The auctioneer began darting glances and pointing fingers. "I have $20 million, 100,000. Do I hear 20.2?"
The crowd was silent and still. The auctioneer followed with the familiar call, going once, twice, "fair warning?" Again, nothing.
In less than 60 seconds, Boston's most storied office building was sold, for $20.1 million plus $640.5 million in preexisting debt, putting the total value of the building at $660.6 million.
It was an abrupt passing, but the event was among the first of what real estate specialists predict will be many such auctions or forced sales of distressed properties in coming months. The Hancock auction was prompted by the failure of the now-former owner, Broadway Partners, which bought it in late 2006 for $1.3 billion, to make its debt payments on the property.
The winning bidder was a joint venture of Normandy Real Estate Partners and Five Mile Capital Partners, which began buying pieces of Broadway Partners' debt on the building last summer as part of a loan-to-own strategy.
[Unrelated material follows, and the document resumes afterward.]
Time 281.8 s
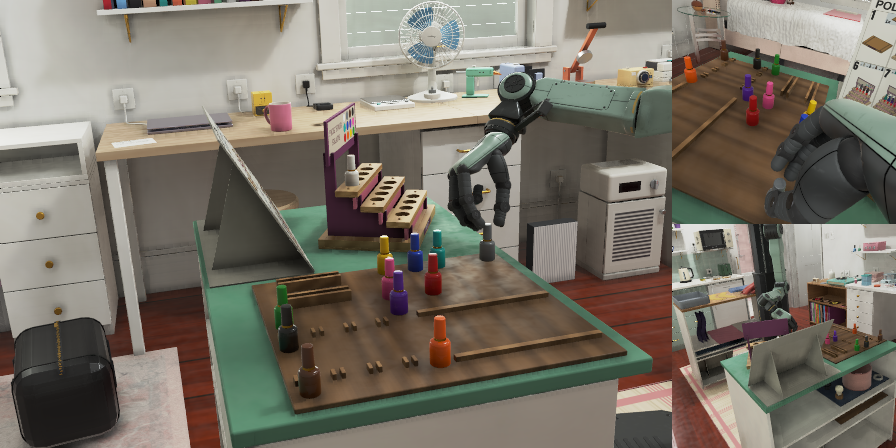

The firms initiated foreclosure in January after Broadway Partners defaulted on some loans.
Executives of the new owner said Normandy will manage the Hancock and make significant improvements to help attract new tenants to the building, which is struggling with rising office vacancies. The two firms also bought 10 Universal City, an office tower in Burbank, Calif., yesterday.
"Normandy and Five Mile believe these two buildings are each one of the top properties in their respective markets," the partnership said in a statement.
The auction was the first in a wave of such proceedings expected to hit commercial properties in coming years, as the recession takes its toll on real estate firms unable to make debt payments.
"It's certainly going to bring truth to the market," said David Fitzgerald of CB Richard Ellis, a commercial real estate firm. "The recession is starting to hit the commercial market, and the auctioning of the Hancock is the real proof of that."
Normandy and Five Mile initially bought a $75 million slice of debt on the Hancock, hoping to emerge from a pool of lenders in control if Broadway defaulted. By yesterday, Normandy and Five Mile had persuaded several other lenders to sell their interests to them for less than 40 cents on the dollar, according to executives involved in the matter.
While several other potential bidders attended the auction, Normandy and Five Mile were considered to be in the best position because the form of the auction favored existing investors. Arms-length buyers in such foreclosures are required to buy out other lenders, a time-consuming and potentially costly endeavor that proved to be in Normandy and Five Mile's favor.
Many of the lawyers, bankers, and real estate investors who packed the Skadden Arps conference room said they were there to get a sense of how similar auctions will unfold in coming months.
The auctioneer called for bids on Universal City Plaza and then on the Hancock. In both cases, Normandy and Five Mile made the first - and only - bids.
The event ended before many of the executives had taken off their suit jackets.